In your case, the informant was not the person who was born, as Cathy 
mistakenly assumed, but the father of the person. It is more likely that he was 
correct about the birth date of his daughter!

Another thing to remember about official documents is error-prone humans. Also, 
if you are dealing with dates before the modern era, births and deaths were not 
reported by organizations such as hospitals, but by attendees at the event. For 
births in 1903, that was usually a midwife or experienced family member,

Even for the birth dates taken from modern death certificates are what a 
relative says.

A relative of mine, born on 16 Sep 1908, was listed on his death certificate as 
being born on 20 Oct 1910, because that is what his caregiver said. His family 
felt it was not worth the time, effort, and money to have the death certificate 
changed, so the incorrect birth date is on an official modern document which is 
wrong.

As for early passport applications, no birth certificate was required.
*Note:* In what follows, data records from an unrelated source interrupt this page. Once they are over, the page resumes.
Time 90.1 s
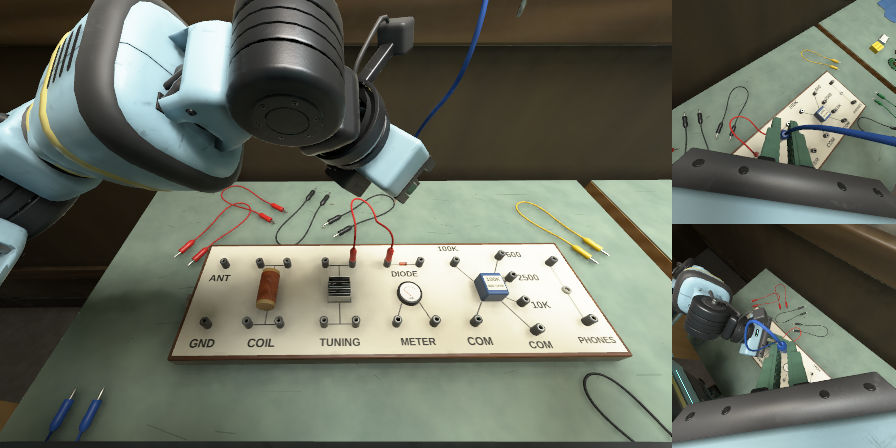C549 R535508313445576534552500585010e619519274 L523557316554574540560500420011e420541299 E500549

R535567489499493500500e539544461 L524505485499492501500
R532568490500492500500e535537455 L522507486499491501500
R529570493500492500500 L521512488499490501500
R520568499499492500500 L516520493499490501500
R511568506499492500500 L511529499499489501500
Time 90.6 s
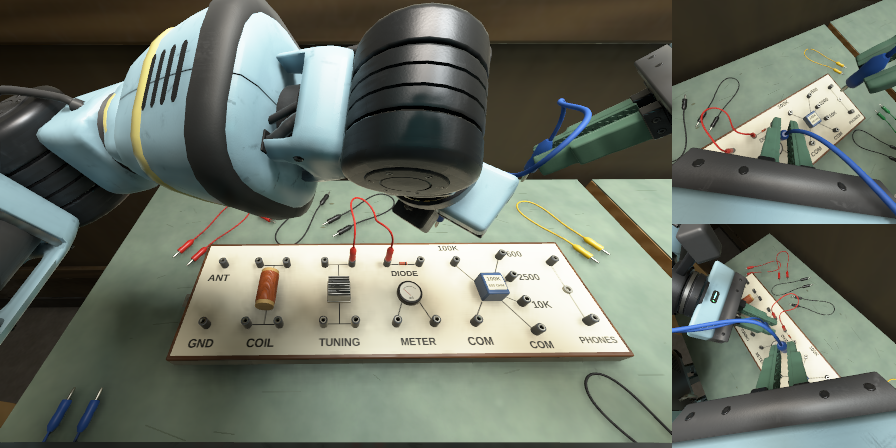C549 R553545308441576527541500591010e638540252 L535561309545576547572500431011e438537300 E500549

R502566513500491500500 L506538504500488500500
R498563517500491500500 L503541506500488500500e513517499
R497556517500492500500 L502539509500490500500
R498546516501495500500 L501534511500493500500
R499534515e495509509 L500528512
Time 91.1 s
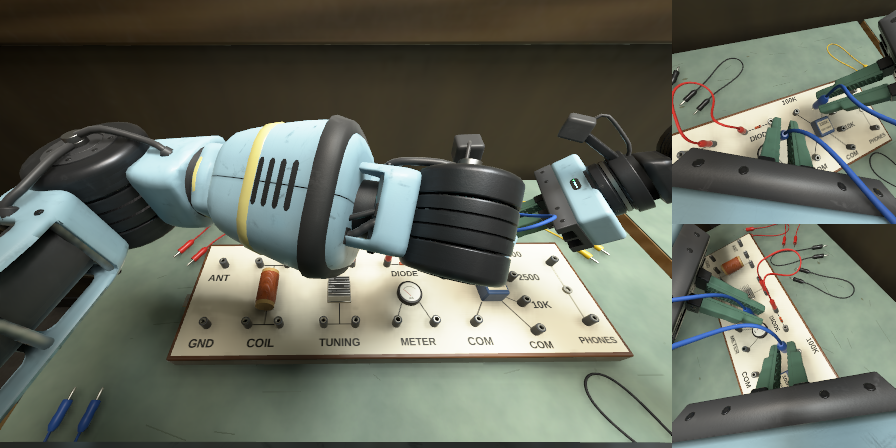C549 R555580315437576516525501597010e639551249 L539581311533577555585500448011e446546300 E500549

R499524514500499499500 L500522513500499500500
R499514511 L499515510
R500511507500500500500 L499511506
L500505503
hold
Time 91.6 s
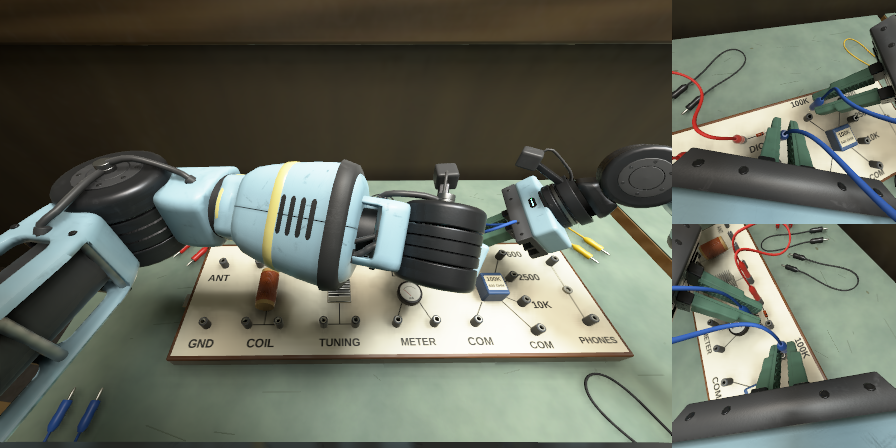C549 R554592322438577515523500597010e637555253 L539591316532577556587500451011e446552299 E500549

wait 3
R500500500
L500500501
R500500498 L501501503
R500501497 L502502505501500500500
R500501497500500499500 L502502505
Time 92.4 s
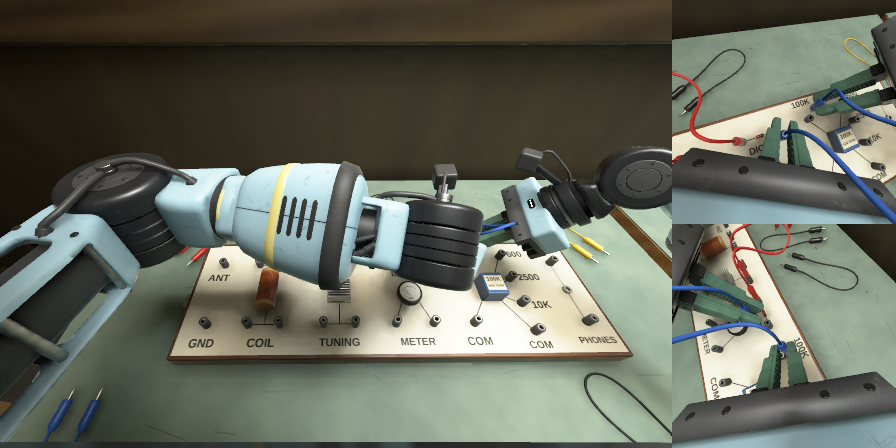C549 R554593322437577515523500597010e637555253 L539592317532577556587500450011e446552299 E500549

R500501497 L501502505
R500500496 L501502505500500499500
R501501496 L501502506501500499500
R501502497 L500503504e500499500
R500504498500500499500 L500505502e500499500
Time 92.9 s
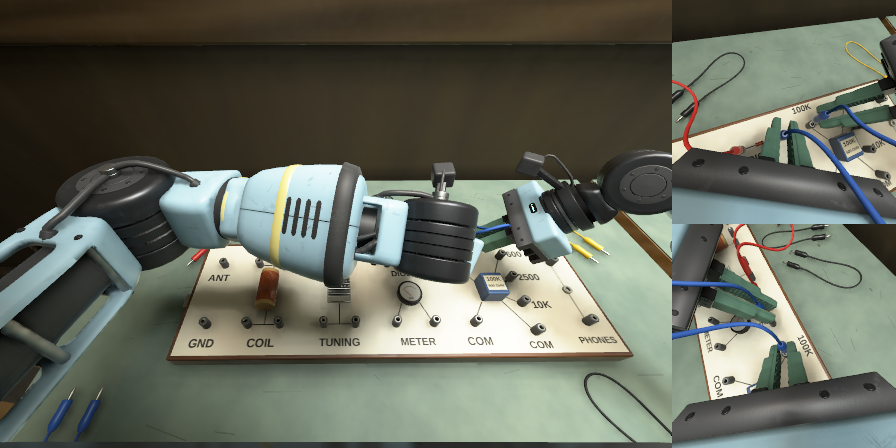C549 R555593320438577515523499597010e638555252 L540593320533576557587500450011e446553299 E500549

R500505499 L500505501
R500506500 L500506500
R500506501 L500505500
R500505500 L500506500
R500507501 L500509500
Census 
takers put down whatever date they were told. My grandmother was born in 1880, 
but as she "matured" her census and passport applications birth year became 
1882, 1886, 1887, 1888, 1890, 1891. Heaven knows what she told them for the 
1950 census!

On hand-written documents, such as those in 1903, it is too easy to turn a 
squiggle on into a "10" instead of a "1". Ancestry.com has many documents on 
it's site. If you use their site, be warned! Look at the image of the document 
yourself! Do  not take what the "reader" has said the document says!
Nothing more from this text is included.